Situação epidemiológica atual permite o fim da obrigatoriedade do uso de máscaras em espaços abertos

Porém, em eventos fechados, item de proteção ainda é necessário; vacinação contra a influenza começa no próximo mês e deve ser incentivada a imunização principalmente de idosos

  • Por Sergio Cimerman
  • 09/03/2022 17h16 - Atualizado em 09/03/2022 20h33
MARCELO CHELLO / ESTADÃO CONTEÚDO - 07/02/2021 pessoas caminhando na rua de máscara Pessoas circulam pelas ruas de São Paulo usando máscaras de proteção

Os números da Covid-19 no Brasil vêm caindo em proporções interessantes tanto em hospitalização como em mortalidade. Fato é que precisamos realmente intensificar a campanha pela terceira dose que está aquém das expectativas de todos os envolvidos neste quesito. Sobretudo que os idosos possam buscar esta assistência, até porque o maior índice de óbitos recai nessa fatia populacional. Um ponto importante que tem sido motivo de várias discussões recai na retirada de máscaras. Aqui há um ponto nevrálgico e de difícil decisão. Em espaços abertos, vejo esta possibilidade ser possível, sim, na situação epidemiológica que vivemos. E é um grande avanço. Na questão de ambientes fechados, seria outro tipo de posicionamento. Ainda é difícil liberar em grandes eventos fechados, como shows, congressos, feiras comerciais etc., sem um distanciamento social adequado.

Várias campanhas negativas são distribuídas em mídias sociais e grupos de WhatsApp banalizando o uso geral de máscaras.

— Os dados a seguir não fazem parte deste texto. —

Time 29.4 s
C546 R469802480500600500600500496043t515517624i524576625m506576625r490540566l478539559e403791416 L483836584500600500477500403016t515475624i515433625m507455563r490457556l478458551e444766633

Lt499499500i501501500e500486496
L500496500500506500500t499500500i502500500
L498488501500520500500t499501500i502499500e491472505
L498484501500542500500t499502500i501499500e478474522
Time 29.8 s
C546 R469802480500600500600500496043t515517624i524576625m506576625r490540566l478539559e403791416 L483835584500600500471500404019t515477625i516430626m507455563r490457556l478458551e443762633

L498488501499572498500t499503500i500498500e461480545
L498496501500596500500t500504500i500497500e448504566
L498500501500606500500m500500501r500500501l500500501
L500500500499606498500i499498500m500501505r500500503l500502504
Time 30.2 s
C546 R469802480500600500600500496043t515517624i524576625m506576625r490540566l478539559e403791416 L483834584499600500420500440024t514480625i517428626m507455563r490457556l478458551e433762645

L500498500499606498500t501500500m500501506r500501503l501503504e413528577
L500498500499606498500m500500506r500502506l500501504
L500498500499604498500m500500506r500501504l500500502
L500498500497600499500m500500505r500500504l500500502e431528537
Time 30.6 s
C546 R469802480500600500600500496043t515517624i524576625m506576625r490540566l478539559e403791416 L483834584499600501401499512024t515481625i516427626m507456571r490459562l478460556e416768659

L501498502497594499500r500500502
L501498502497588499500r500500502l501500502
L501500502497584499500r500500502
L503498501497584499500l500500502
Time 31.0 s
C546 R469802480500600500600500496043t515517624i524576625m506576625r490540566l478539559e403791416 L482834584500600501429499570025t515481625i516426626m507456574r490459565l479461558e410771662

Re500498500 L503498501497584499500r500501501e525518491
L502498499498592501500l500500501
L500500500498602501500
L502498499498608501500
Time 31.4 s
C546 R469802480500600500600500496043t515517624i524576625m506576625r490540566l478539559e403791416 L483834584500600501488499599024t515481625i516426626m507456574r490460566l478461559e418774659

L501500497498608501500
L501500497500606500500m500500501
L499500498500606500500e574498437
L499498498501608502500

Geralmente, são pessoas que não têm relação com a ciência ou que têm outros interesses em determinar o fim do acessório. Em aviões, como não usar? Creio que até por respeito ao próximo, como os orientais faziam previamente à Covid-19, o seu uso se faz necessário. E veja que todas têm o papel do filtro Hepa, que retém partículas contaminantes do ar. Argumentos fortes existem para uso em ambientes fechados. Devemos ser mais resilientes. Calma e prudência, sempre.

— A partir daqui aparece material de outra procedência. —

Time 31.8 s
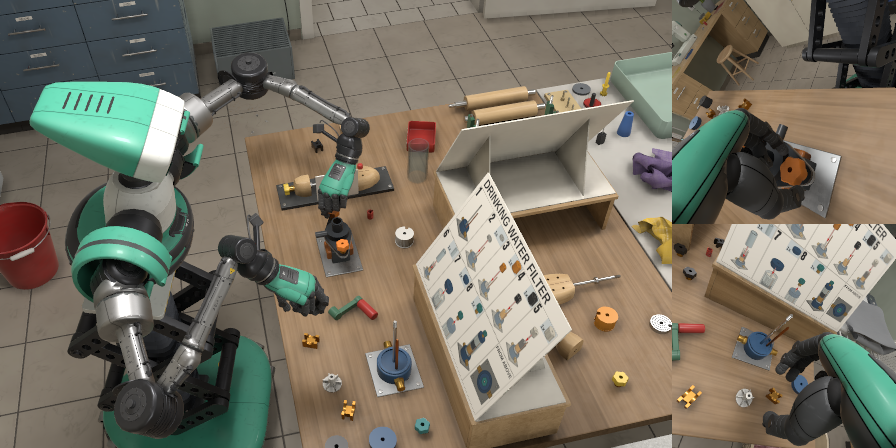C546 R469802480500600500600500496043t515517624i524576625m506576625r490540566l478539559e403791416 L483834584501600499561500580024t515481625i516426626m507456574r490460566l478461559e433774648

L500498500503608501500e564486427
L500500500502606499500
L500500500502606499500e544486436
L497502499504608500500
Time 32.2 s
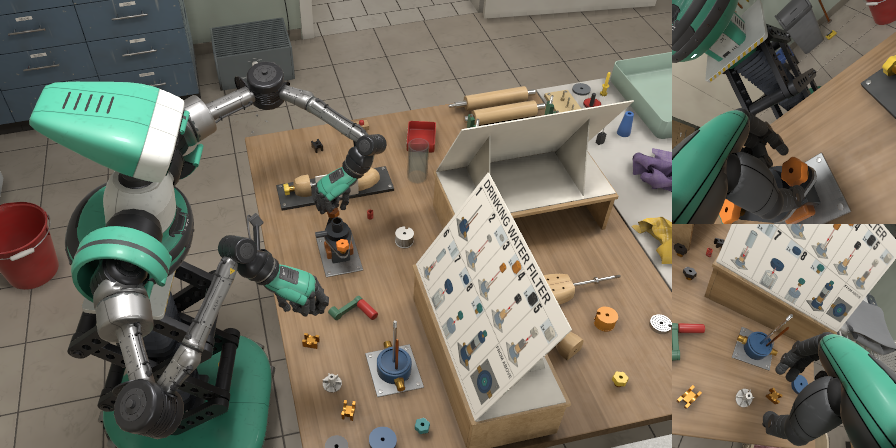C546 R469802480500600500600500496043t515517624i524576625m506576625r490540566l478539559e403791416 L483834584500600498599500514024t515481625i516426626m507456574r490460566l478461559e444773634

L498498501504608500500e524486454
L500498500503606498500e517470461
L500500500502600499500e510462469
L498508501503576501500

Outro ponto que será notícia no próximo mês é a questão da imunização da influenza. Enfermidade esta que apresenta níveis elevados de mortalidade em idosos e pessoas com comorbidades. Essa vacina muda de modo anual e vai propiciar em sua composição a inclusão da cepa Darwin, que circulou fortemente. Em clínicas privadas, normalmente, estes imunizantes chegam antes para a aplicação e, nos setores públicos, com um atraso pequeno. Mesmo assim, devemos insistir na vacinação dos idosos nesta campanha, que será iniciada brevemente nos postos de saúde espalhados pelo território nacional. A vacina tem baixos índices de efeitos adversos, o que inclui dor no local da aplicação e uma febrícula em até 48 horas – ou seja, efeitos leves e transitórios.

O papel das vacinas é importante na saúde pública de qualquer nação. O Brasil é um celeiro mundial de expertise no tema e desempenha à altura. A população tem de apoiar as ações de saúde e entender a real necessidade acreditando em pessoas e órgãos com seriedade. Deveríamos parar de manter negacionistas em atividade e de propagar informações errôneas. Quem perde somos todos nós. Precisamos acabar com essa politicagem na área da saúde. Devemos pensar no próximo, sempre.

*Esse texto não reflete, necessariamente, a opinião da Jovem Pan.